Publicité Mondial-2026 : les États-Unis dominent l’Australie (2-0) et filent en seizièmes de finale. Malgré l’absence de leur star Christian Pulisic, les États-Unis ont validé leur qualification pour les seizièmes de finale de la Coupe du monde 2026 en battant l’Australie (2-0) au Lumen Field de Seattle. Portée par un excellent début de match, la sélection américaine a ensuite su faire le dos rond face au réveil des Socceroos en seconde période.
Un premier acte parfaitement maîtrisé
Dans l’écrin du Lumen Field de Seattle, le choc au sommet du groupe D a tenu toutes ses promesses, au moins dans l’intensité. Privés de leur star Christian Pulisic, forfait de dernière minute en raison d’une blessure au mollet, les États-Unis de Mauricio Pochettino ont composté leur billet pour les seizièmes de finale en disposant des Socceroos (2-0). Une qualification précieuse qui s’est dessinée lors d’un premier acte parfaitement maîtrisé, avant une seconde période plus compliquée pour les Américains.
Le rouleau compresseur américain en première période
Pourtant, l’Australie a allumé la première mèche dès la 40e seconde par Mohamed Touré, mais la réplique de la Team USA ne s’est pas fait attendre. Portés par un pressing asphyxiant, les Américains ont dicté le tempo et ouvert le score sur un exploit individuel. Lancé sur l’aile gauche, l’attaquant monégasque Folarin Balogun a déséquilibré l’arrière-garde adverse par sa vitesse avant de centrer fort, poussant le malheureux Cameron Burgess au but contre-son-camp (1-0, 11').

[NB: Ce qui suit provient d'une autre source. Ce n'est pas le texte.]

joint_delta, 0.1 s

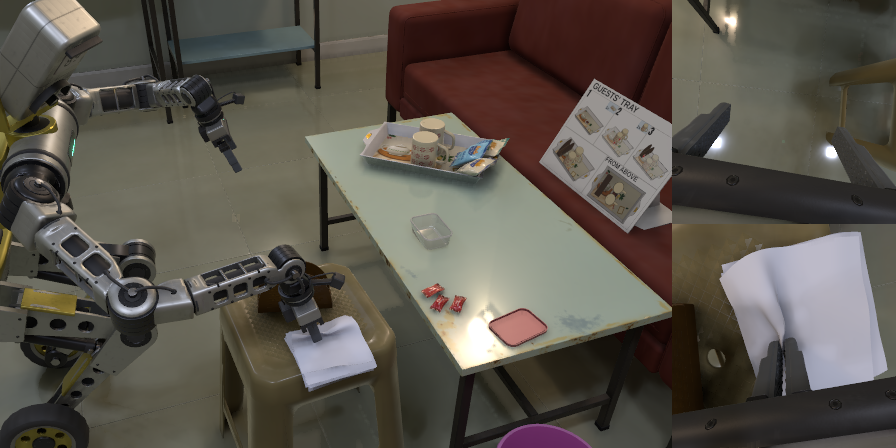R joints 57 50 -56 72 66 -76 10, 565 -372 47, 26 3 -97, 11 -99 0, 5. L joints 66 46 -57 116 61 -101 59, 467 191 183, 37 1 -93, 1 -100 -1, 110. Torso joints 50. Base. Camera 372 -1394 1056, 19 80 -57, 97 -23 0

Souverains au milieu de terrain, les locaux ont logiquement accentué leur avance juste avant la pause. À la suite d’un coup franc excentré, Alex Freeman a profité d’un ballon contré pour s’élever au second poteau et catapulter le cuir de la tête. D’abord refusé, le break a finalement été validé après l’intervention de la VAR (2-0, 45’).
Le sursaut des Socceroos
Au retour des vestiaires, le scénario s’est radicalement inversé, avec un gros coup de fatigue des Américains, nettement moins offensifs. Le triple changement tactique opéré par Tony Popovic, avec l’entrée du dynamiteur Nestory Irankunda, a transfiguré l’Australie. Beaucoup plus mordants dans les duels, les Australiens ont fait trembler Seattle sur des tentatives de Volpato (62’) puis de Metcalfe (65’). En souffrance et acculée en fin de rencontre, la défense américaine a plié sans jamais rompre, faisant front dans une atmosphère de plus en plus électrique.
Forts de ce deuxième succès, les États-Unis rejoignent le Mexique dans la phase à élimination directe de leur Coupe du monde.